The importance of field size in local control was demonstrated by Harwood et al . The local recurrence rate improved from 18% to 9% when the field size was increased from 5 × 5 cm to 6 × 6 cm with a free set up and Co-60 therapy unit. However, Teshima et al  in a prospective randomised study did not find any difference in local control with a 5 × 5 cm and 6 × 6 cm field using a 4 MV photon. This, as explained by the authors, could be due to improved immobilisation. Also, Co-60 produces a larger penumbra and this necessitates a larger field size. Fein et al  reported a 2-year control rate of 90% for irradiated area <36 cc and 86% for ≥36 cc. Similar to this, few other studies did not find field size impacting local control [6, 17, 18, 40]. In the present analysis, field area >39 cc had a poor control. This could be due to the T2 disease in which comparatively larger fields were used.
Field size has an influence on the radiation toxicity, particularly laryngeal oedema. Teshima et al  reported an increase in persistent arytenoid oedema (not requiring medication or surgery) lasting more than 6 months in the group treated with 6 × 6 cm. Cellai et al  reported 19% complications (minor and major) for field size area >49 cc and major complications (requiring tracheostomy or chondritis) was 3.5%. For fields less than 49 cc, the overall complications were 5% and major complications were less than 1%. Several other investigators have also reported an increase in laryngeal oedema when field area was ≥36 cc [6, 56]. Le et al  showed a trend in increased complications 1% versus 2.6% for field area ≤30 cc versus larger field size.
Radiation to the neck has been shown to increase the carotid artery stenosis and carotid sparing intensity-modulated radiotherapy (CS-IMRT) has been shown to reduce the dose to radiation to them. However, long-term prospective data would be required to show the benefit of CS-IMRT . This 3-week hypofractionated schedule, delivered using CS-IMRT, is a potentially attractive option worth exploring in the future.
Treatment failure after radiation is quite low and manageable with surgical salvage. In our series, nearly half of the recurrences were salvaged surgically. Finally, larynx preservation rate is an important factor to judge a treatment outcome. The larynx preservation rate in this study is 93%, which is comparable with the reported rates of 87%–97% [14, 17, 18, 47].

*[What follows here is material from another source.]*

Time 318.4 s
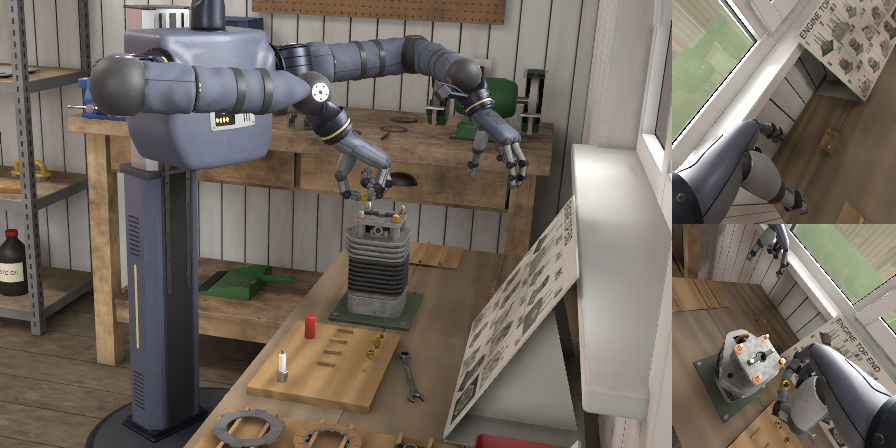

The drawbacks of this study are that being a retrospective study, the adverse effects may be under reported. Less serious potential adverse effects, like soft tissue fibrosis or dysphagia, were not consistently documented. Moreover, quality of voice was not formally tested or documented. 77% of patients completed 5 years of follow-up, which although respectable, is far from ideal, and may impact the results of this study. The strength of the study is that it describes the results of one of the largest single-centre series of patients treated with altered fractionated radiotherapy. Its adoption would be more convenient to the patient in terms of reduction in hospital visits and medical costs, and also in helping streamline access to treatment in high-volume centres, especially in developing countries.
The 3-week radiation schedule for early glottis carcinoma is comparable to other more protracted schedules and is associated with minimal complication rates. This short hypofractionation schedule could be more convenient to the patient and has potential as a treatment option for early glottis carcinoma.
Conflicts of interest
None of the authors have any conflict of interest in the publication of this manuscript.
This research received no specific grant from any funding agency in the public, commercial or not-for-profit sectors.